Una cosa es ver ganar a Trump en EE.UU. y otra distinta que un personaje como Bolsonaro consiga humillar a la izquierda de Brasil. Un país que en muchos sentidos está demasiado cerca, como para no terminar convertido en un factor relevante en la política interna. Y así está siendo: la casi segura derrota del Partido de los Trabajadores tiene a la izquierda chilena en un estado de total descompensación, incapacitada de cualquier cosa que no sea el lamento burdo y la descalificación moral. La derecha, en paralelo, vive los efectos de una fisura en gestación desde hace bastante tiempo, que el factor Bolsonaro sólo ha venido a profundizar y a hacer todavía más visibles.

En lo inmediato, la presidenta de la UDI decidió esta semana poner al candidato brasilero en el centro de la contienda electoral interna, reforzando con ello el quiebre político que dicho partido arrastra, al menos, desde la elección anterior. En el actual escenario, instalar a Bolsonaro como un referente para agrupar a los sectores más duros y tradicionales del partido puede ser una buena jugada “táctica”, pero hará muy difícil la convergencia con los sectores más liberales del partido, cualquiera sea el resultado de la elección de diciembre.

Aparecer al lado de un personero que justifica la tortura y considera que el principal “error” del régimen militar fue no haber matado más, puede ayudar a agrupar en Chile a los nostálgicos de nuestra propia dictadura, pero pone un muro en la relación con un sector de la UDI cada día más ajeno a esas posiciones.

Sin ir más lejos, en la elección anterior su contendor, Jaime Bellolio, un diputado joven que no habla del régimen militar sino de “la dictadura”, y que condena no los “excesos” sino las violaciones a los DD.HH., sacó nada menos que un 37%, confirmando el quiebre político y cultural que hoy recorre al partido. Y la decisión de su actual presidenta de poner a Bolsonaro en el centro de esta tensión, sólo puede augurar un escenario postelectoral todavía más tortuoso.
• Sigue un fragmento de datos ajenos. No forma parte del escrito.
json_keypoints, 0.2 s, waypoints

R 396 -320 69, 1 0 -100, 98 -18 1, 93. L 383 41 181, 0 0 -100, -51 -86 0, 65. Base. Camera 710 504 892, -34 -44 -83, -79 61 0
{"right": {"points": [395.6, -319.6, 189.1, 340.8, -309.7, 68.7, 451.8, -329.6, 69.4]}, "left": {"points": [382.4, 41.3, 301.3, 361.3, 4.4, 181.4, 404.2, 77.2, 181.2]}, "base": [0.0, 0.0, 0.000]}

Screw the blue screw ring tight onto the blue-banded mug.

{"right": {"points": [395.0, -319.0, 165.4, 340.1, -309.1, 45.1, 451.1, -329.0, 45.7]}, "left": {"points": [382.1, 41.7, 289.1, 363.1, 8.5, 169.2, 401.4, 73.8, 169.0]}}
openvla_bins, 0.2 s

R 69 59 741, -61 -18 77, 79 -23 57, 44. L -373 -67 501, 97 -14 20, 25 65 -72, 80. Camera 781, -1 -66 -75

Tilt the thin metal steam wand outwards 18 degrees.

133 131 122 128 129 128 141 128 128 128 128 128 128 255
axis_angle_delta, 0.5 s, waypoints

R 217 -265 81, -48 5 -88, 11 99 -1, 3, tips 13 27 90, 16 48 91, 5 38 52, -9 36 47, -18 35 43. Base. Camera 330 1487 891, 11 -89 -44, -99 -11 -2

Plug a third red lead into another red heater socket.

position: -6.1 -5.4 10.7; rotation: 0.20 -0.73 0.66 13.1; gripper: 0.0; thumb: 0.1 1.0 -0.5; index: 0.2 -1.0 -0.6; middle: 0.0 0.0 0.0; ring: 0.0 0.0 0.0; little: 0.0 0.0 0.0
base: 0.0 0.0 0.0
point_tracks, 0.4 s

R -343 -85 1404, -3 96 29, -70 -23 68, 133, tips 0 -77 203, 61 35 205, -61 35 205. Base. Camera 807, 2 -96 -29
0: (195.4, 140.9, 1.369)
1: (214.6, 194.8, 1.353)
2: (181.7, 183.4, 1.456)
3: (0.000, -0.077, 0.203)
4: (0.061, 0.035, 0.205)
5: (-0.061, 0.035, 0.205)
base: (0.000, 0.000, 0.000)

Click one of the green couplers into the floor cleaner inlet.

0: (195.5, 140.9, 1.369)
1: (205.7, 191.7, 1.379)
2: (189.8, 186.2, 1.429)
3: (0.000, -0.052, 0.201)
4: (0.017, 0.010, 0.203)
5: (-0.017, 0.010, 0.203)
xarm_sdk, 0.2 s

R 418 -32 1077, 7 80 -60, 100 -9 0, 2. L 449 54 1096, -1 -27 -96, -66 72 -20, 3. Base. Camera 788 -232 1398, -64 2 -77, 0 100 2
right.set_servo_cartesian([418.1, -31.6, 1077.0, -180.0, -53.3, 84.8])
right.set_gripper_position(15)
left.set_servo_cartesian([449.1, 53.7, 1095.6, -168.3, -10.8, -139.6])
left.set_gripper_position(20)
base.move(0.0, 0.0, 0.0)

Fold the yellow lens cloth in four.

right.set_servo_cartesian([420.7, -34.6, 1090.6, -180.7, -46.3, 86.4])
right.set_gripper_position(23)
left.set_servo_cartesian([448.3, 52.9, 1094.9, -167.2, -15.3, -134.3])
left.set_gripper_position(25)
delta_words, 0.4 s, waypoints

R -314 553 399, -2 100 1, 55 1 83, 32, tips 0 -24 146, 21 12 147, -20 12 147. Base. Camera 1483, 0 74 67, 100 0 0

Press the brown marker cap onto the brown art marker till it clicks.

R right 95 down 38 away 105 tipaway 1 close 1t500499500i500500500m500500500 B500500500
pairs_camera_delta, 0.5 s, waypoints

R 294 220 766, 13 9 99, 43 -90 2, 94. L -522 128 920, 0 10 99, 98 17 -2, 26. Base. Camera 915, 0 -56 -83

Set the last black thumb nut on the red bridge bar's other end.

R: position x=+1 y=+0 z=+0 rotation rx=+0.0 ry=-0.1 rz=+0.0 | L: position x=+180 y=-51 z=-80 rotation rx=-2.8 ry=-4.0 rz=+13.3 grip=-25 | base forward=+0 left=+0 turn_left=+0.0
En el caso de la izquierda, la contienda brasileña ha hecho visibles problemas aun más de fondo. En primer lugar, su incapacidad para entender el irreparable daño moral que genera la corrupción, la rabia y distancia que provoca en vastos sectores de la población. Que sectores importantes del progresismo chileno hayan considerado que un expresidente condenado podía y debía ser candidato, sólo confirma que la gravedad de estos problemas al parecer todavía ni se asume ni se comprende.

Del mismo modo, la izquierda no logra calibrar que si la mayoría de los brasileños hoy está dispuesta a votar por Bolsonaro, ello sólo es resultado del deterioro generado por los gobiernos anteriores. Las advertencias y las condenas éticas, a estas alturas, no sirven de nada; al contrario, son una forma burda de esquivar responsabilidades, de negarse a mirar una realidad de alcance global, a la que las izquierdas, hoy derrotadas por líderes o movimientos autoritarios y populistas, contribuyeron decisivamente.

Así las cosas, es innegable que más allá de las diversas y legítimas lecturas que genera el fenómeno Bolsonaro, su rol como catalizador de un conjunto de procesos y debates internos, dejará también su impronta en el cambio de ciclo político que hoy vive la sociedad chilena.